Robert Kramer e as Cenas de um processo revolucionário em Portugal

Breve contexto 

No dia 25 de abril de 1974, em Portugal, eclodiu aquela que ficaria conhecida como a Revolução dos Cravos. A particularidade desse evento histórico é o fato de a revolução ter surgido de dentro do próprio exército português, pelo Movimento das Forças Armadas (MFA) contra o regime vigente. Liderado por diversos capitães e demais militares, precisamente pela experiência traumática na Guerra de Independência da Guiné-Bissau (1963-1974), esse grupo dissidente compreendeu que, para pôr fim à guerra¹, era preciso a queda do regime salazarista. Tendo o jovem capitão Salgueiro Maia como uma das principais lideranças, é dado início a uma estratégia bem-sucedida que contou com adesão da sociedade civil, ficando insustentável a situação para o então Presidente do Conselho de Ministros, Marcello Caetano, deposto do cargo. Os dias subsequentes ao 25 de Abril foram marcados pela abertura do país: fim da censura, fim da polícia política (PIDE), libertação de presos políticos, retorno dos exilados e realização da primeira grande manifestação popular após a queda do regime, no 1º de maio. 

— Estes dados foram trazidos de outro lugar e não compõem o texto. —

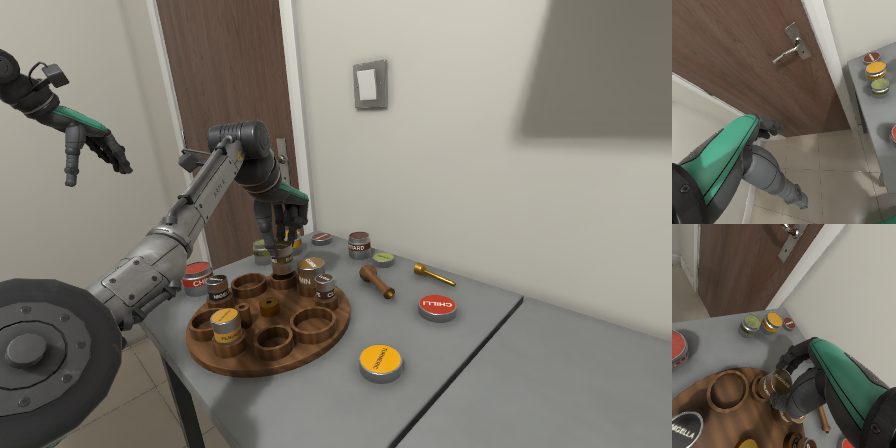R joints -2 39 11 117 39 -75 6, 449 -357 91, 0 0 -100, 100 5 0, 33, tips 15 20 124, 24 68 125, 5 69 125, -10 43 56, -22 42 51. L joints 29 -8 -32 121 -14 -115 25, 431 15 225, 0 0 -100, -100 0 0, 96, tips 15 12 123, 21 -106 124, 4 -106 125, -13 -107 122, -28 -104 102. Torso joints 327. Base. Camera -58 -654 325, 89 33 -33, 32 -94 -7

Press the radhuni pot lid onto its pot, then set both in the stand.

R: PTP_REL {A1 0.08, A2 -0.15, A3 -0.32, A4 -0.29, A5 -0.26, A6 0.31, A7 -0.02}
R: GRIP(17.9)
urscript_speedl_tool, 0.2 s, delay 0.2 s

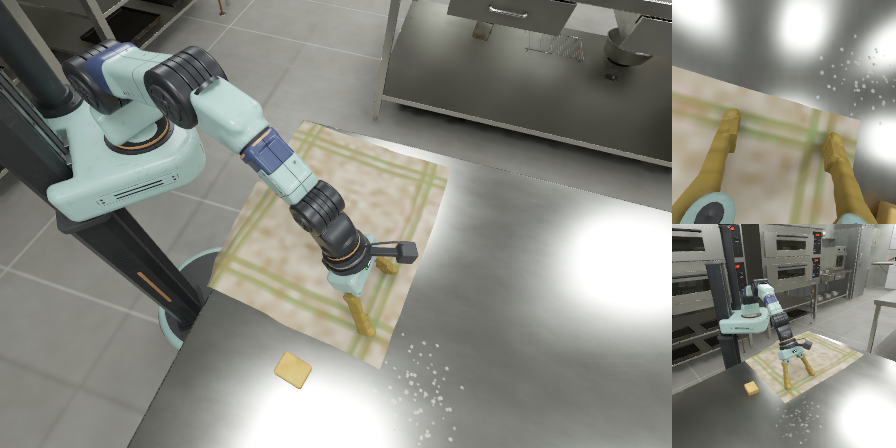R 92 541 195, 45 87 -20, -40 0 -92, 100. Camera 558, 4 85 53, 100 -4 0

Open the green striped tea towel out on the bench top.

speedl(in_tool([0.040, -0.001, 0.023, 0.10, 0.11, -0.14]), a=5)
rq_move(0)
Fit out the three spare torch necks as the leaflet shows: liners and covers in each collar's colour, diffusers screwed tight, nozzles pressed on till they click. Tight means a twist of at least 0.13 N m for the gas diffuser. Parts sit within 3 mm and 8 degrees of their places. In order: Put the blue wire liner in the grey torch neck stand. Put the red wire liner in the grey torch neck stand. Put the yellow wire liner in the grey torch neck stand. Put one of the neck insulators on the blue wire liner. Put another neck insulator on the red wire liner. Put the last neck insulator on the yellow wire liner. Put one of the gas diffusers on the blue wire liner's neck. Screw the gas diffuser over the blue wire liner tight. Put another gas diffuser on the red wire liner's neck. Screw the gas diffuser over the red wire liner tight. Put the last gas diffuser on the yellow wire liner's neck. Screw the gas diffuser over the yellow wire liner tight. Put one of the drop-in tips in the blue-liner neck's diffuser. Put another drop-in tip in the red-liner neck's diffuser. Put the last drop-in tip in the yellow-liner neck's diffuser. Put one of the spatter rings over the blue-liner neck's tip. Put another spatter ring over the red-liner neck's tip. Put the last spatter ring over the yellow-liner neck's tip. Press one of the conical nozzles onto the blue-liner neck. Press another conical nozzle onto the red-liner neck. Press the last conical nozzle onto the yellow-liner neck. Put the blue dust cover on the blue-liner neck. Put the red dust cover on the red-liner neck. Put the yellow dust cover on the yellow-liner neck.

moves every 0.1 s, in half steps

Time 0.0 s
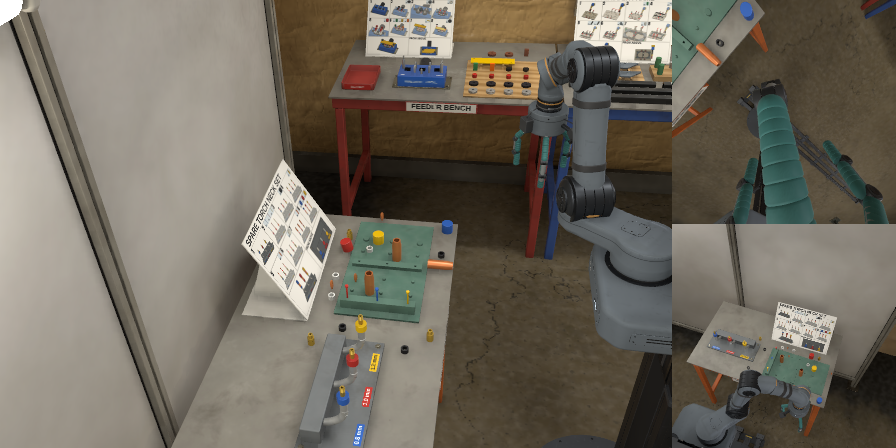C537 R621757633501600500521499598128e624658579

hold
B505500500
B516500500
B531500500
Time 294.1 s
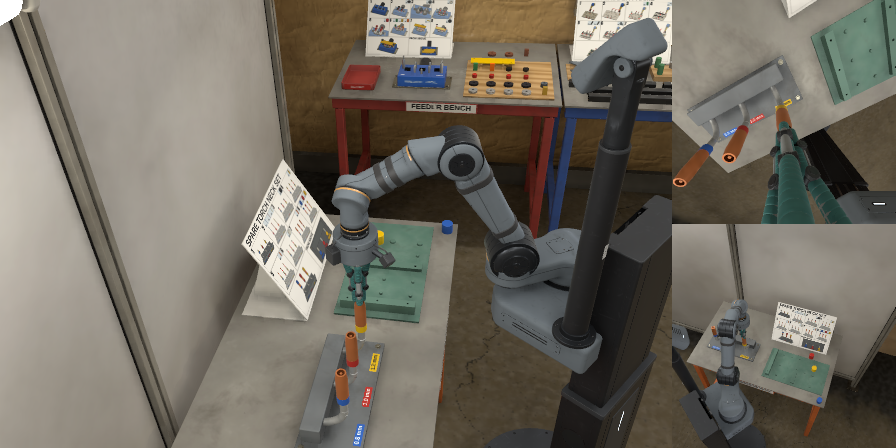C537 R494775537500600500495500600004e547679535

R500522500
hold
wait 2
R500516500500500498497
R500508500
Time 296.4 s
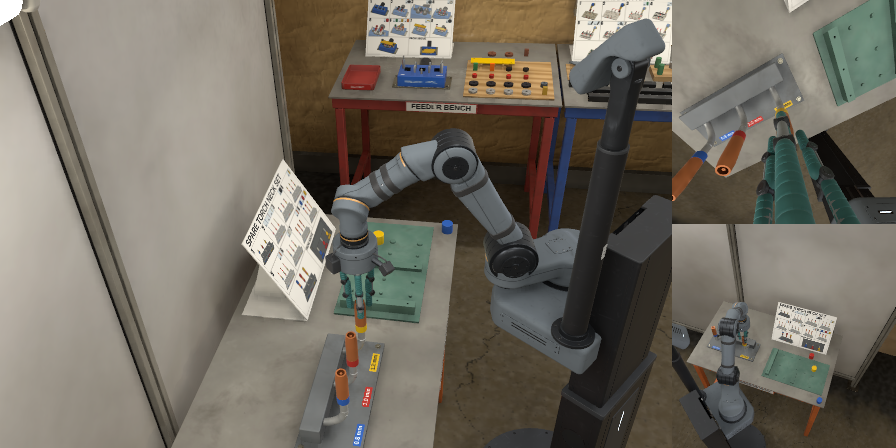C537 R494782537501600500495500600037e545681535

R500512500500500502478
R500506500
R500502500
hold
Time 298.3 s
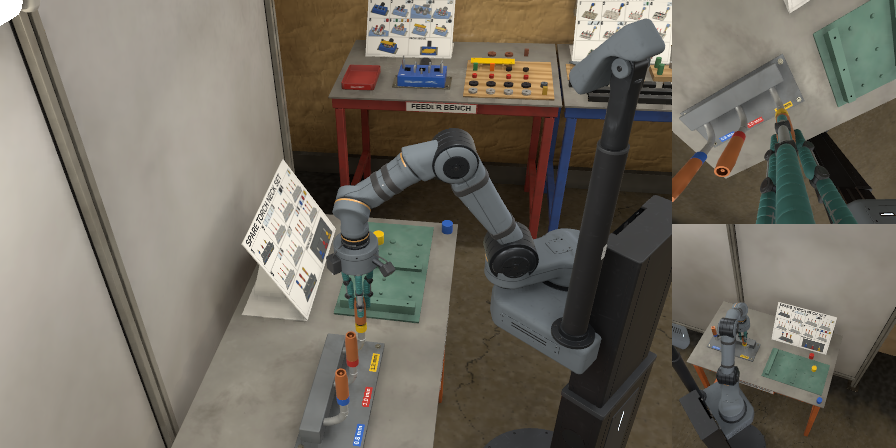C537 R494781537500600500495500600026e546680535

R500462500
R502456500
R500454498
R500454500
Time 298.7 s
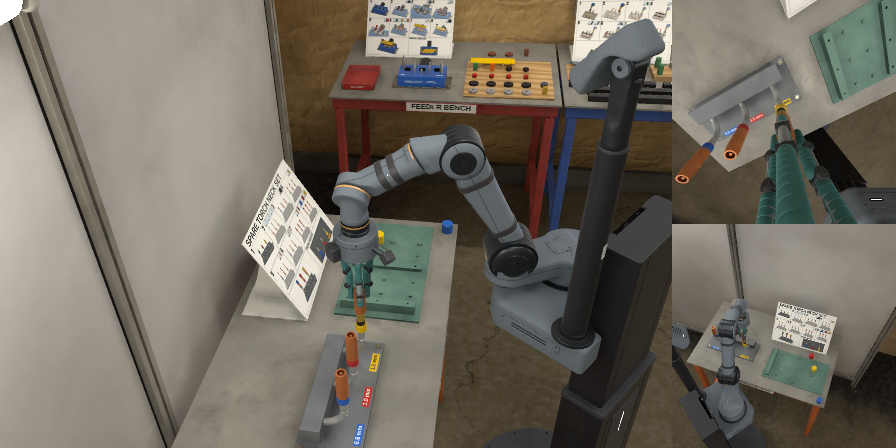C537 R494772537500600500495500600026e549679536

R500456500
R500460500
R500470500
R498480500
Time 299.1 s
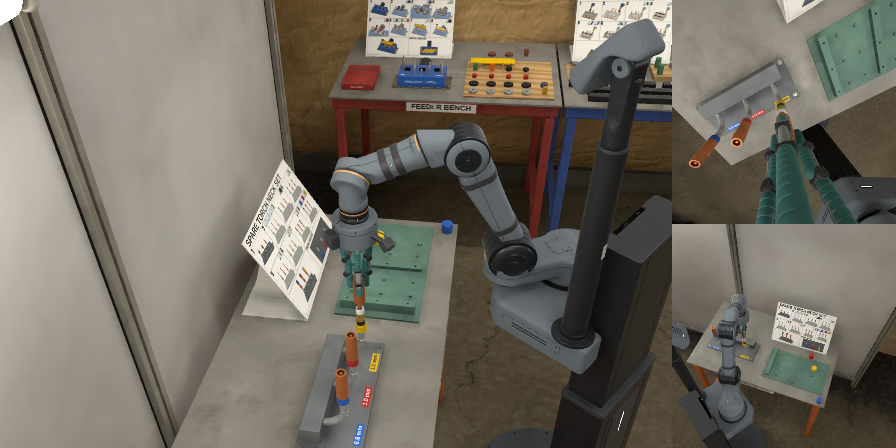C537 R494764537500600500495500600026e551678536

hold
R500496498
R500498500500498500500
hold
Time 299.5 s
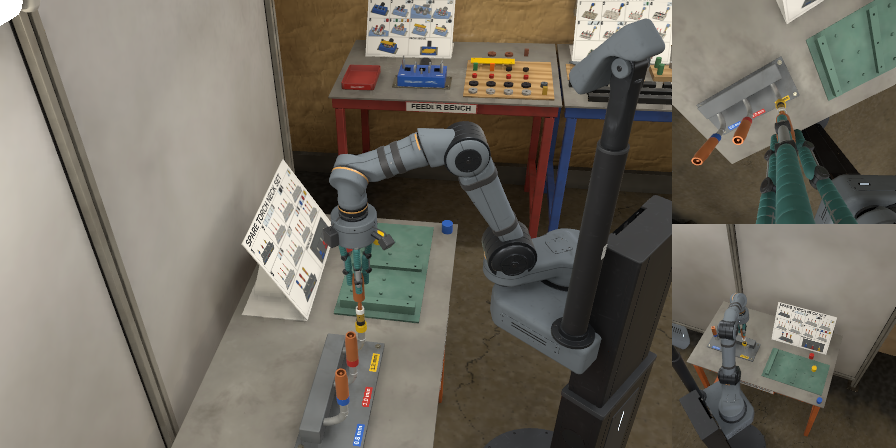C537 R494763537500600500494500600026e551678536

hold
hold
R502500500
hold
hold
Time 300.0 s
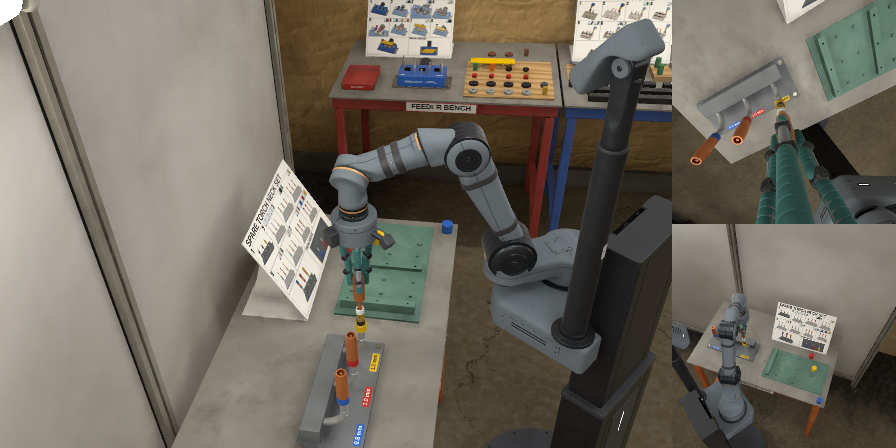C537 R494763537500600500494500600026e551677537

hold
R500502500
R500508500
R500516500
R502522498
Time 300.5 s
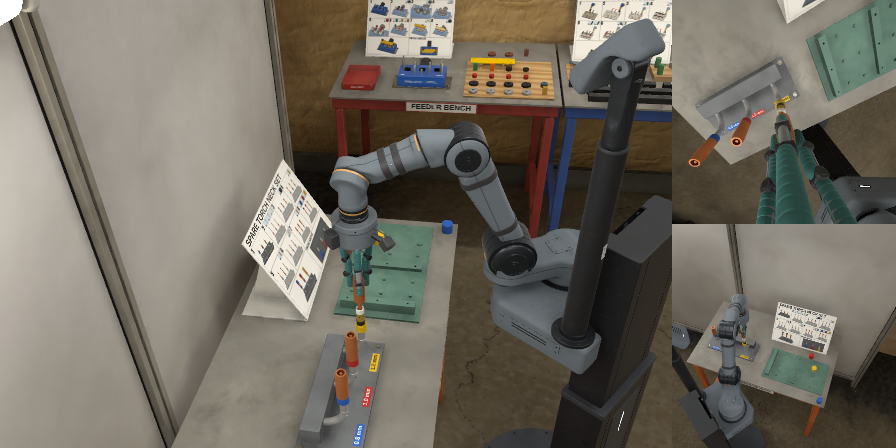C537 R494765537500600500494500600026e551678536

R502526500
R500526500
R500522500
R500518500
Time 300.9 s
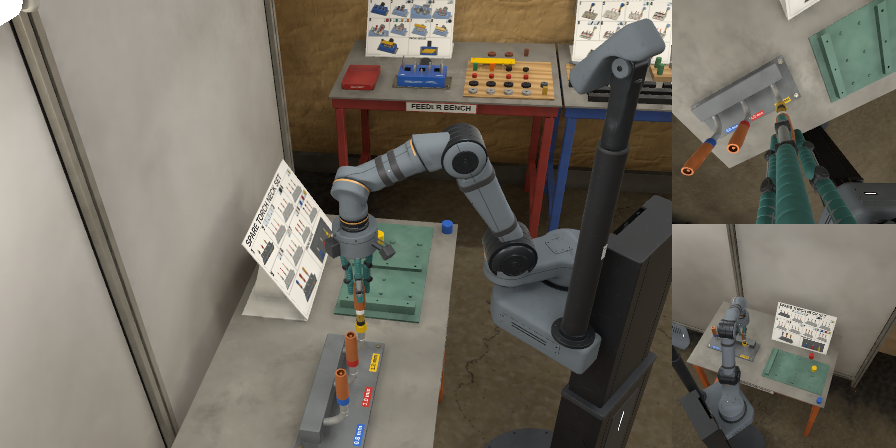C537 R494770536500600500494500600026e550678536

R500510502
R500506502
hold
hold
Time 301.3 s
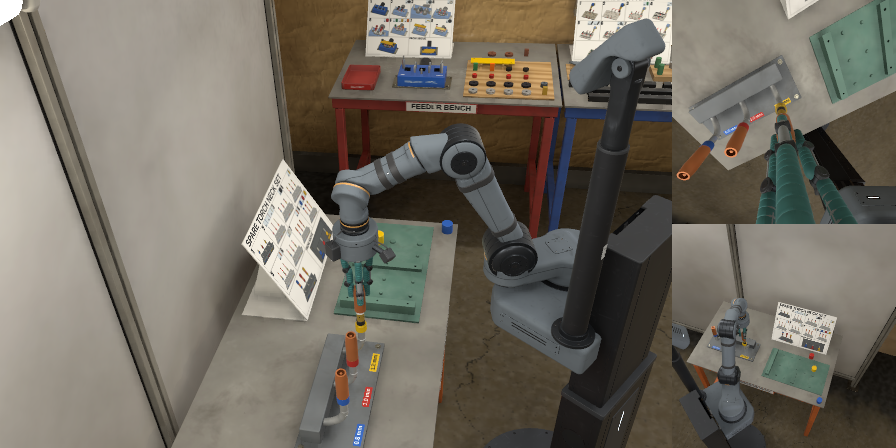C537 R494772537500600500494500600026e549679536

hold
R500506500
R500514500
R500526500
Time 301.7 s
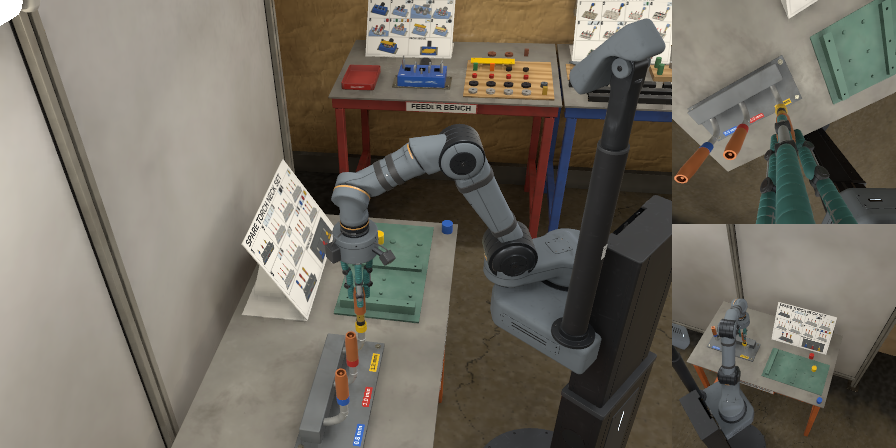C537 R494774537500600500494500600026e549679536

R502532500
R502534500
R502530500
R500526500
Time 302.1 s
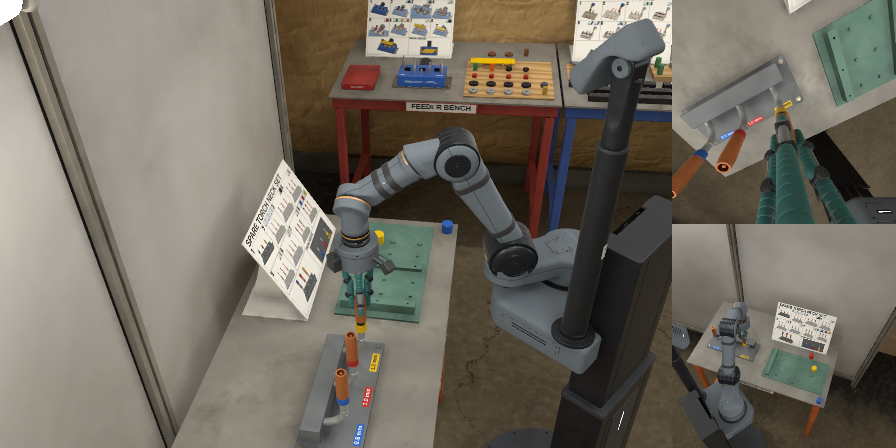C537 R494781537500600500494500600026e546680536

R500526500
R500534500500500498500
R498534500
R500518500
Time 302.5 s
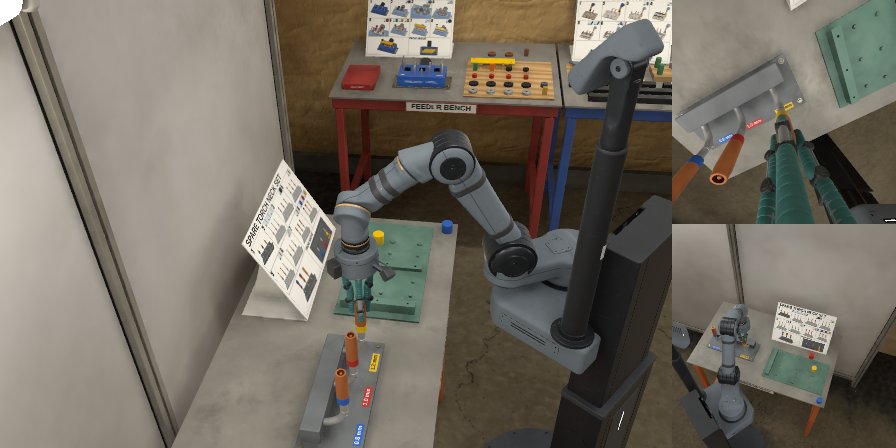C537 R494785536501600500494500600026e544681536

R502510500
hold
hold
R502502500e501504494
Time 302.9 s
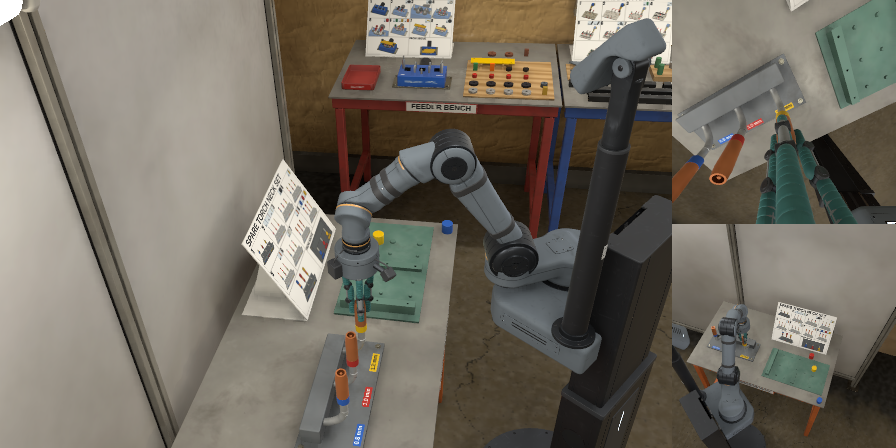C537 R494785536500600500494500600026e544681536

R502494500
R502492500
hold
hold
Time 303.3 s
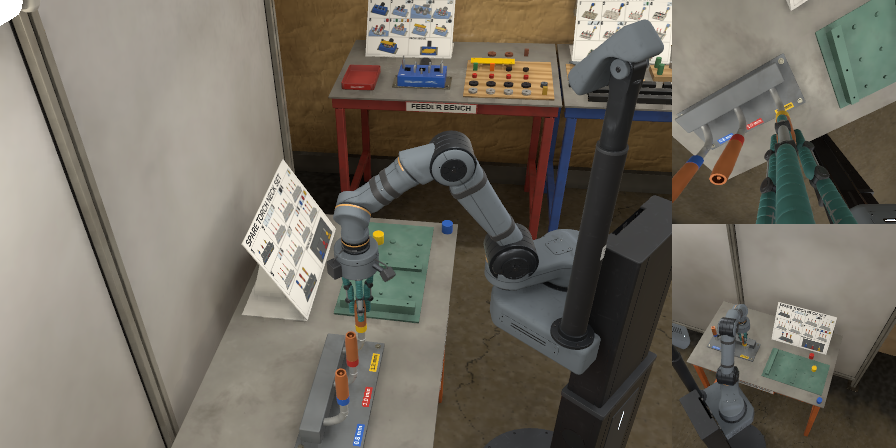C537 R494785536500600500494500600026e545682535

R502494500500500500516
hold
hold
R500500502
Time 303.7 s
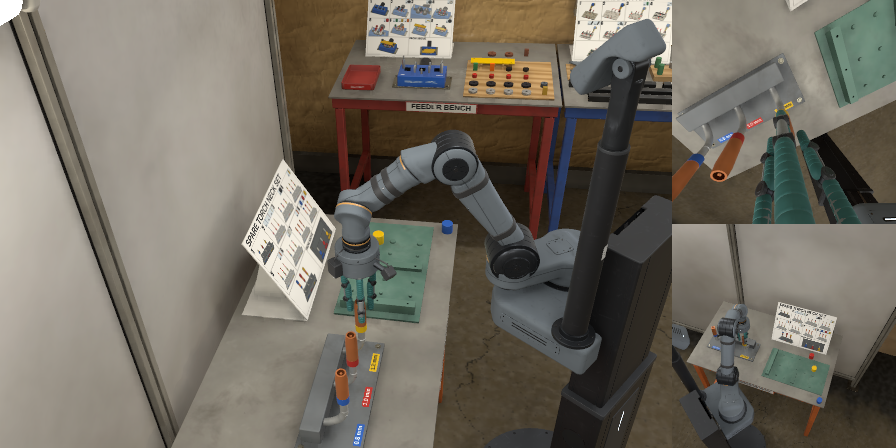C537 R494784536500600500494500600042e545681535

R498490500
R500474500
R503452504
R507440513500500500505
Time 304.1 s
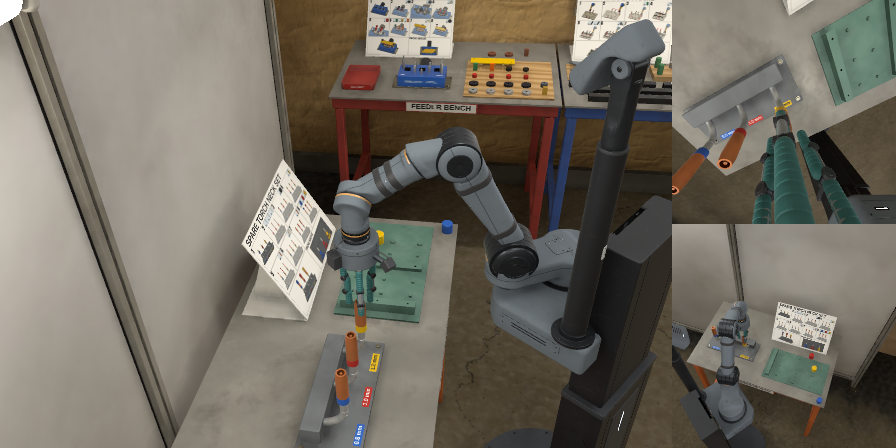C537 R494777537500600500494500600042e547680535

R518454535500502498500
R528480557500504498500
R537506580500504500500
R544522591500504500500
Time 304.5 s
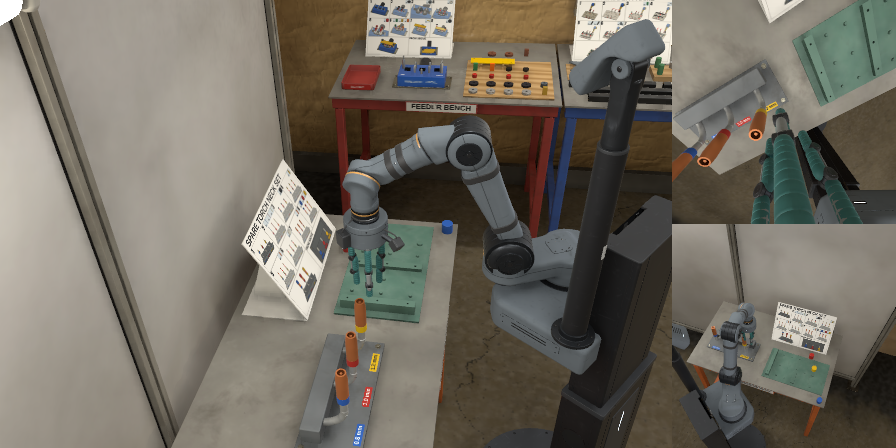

Para quem não tinha os olhos voltados para Portugal por conta do seu isolamento geográfico e político na Península Ibérica e censura em todos os níveis nos seus 48 anos de ditadura², a Revolução chegou como surpresa, gerando entusiasmo nas esquerdas pelo mundo. Ainda por entender o que se passava, desembarcaram em Portugal jornalistas, fotógrafos e cineastas estrangeiros. Parte deles enviados pela imprensa internacional³, outros por conta própria para registrar o acontecimento. Um deles foi Glauber Rocha, que relatou a Luís Filipe Costa, naquele mesmo ano, em entrevista para a RTP, sobre a sua satisfação em estar ali, junto aos colegas de profissão: “Como você sabe, o sindicato realizou um filme coletivo e eu cheguei, saltei do avião e fui direto para o sindicato, porque o meu negócio é o cinema. Ali, com a minha classe, militando com a minha classe, e, ali chegando, encontrei 15 equipes saindo para filmar e me colocaram em uma equipe para fazer algumas entrevistas”. Glauber fora o único cineasta estrangeiro a integrar as equipes portuguesas nas filmagens daquele 1º de Maio de 1974. Essa participação está documentada em As Armas e o Povo (1975), filme no qual Glauber Rocha se faz presente no campo e fora de campo da imagem. 

Parte dos profissionais que chegaram a Portugal acompanhou não apenas os dias que se seguiram ao 25 de abril, mas também o PREC (Processo Revolucionário em Curso), que durou até o ano seguinte com muitos reveses. O MFA pôs fim ao regime, porém, não tinha ambições de tomar o poder. No programa apresentado pelo movimento estava prevista a criação da Junta de Salvação Nacional (JSN), órgão de governo provisório que conduziria o processo de transição. A Junta nomeou o General Spínola como Presidente da República, que permaneceu no cargo de 15 de maio a 30 de setembro de 1974. O governo provisório foi composto, ainda, pelo Partido Comunista Português (PCP), Partido Socialista (PS) e o liberal Partido Popular Democrático (PPD). Inúmeras divergências foram geradas ao longo desse período⁴. A JSN foi dissolvida em março de 1975 e substituída pelo Conselho da Revolução. O PREC foi marcado, então, pela formação de vários governos provisórios até que eleições fossem convocadas⁵. Nesse panorama geral, encontramos uma diversidade de filmes que abordam os mais diversos conflitos desde que o 25 de Abril insurgiu. Robert Kramer, como tantos outros⁶, esteve em Portugal para testemunhar os desdobramentos dessa revolução. Dividindo a direção com Philip Spinelli, realizou, entre outros⁷, Cenas da Luta de Classes em Portugal (Scenes from the Class Struggle in Portugal, 1977), filme que integra a programação da 28ª edição do forumdoc.bh, no ano em que se comemora o cinquentenário da Revolução dos Cravos.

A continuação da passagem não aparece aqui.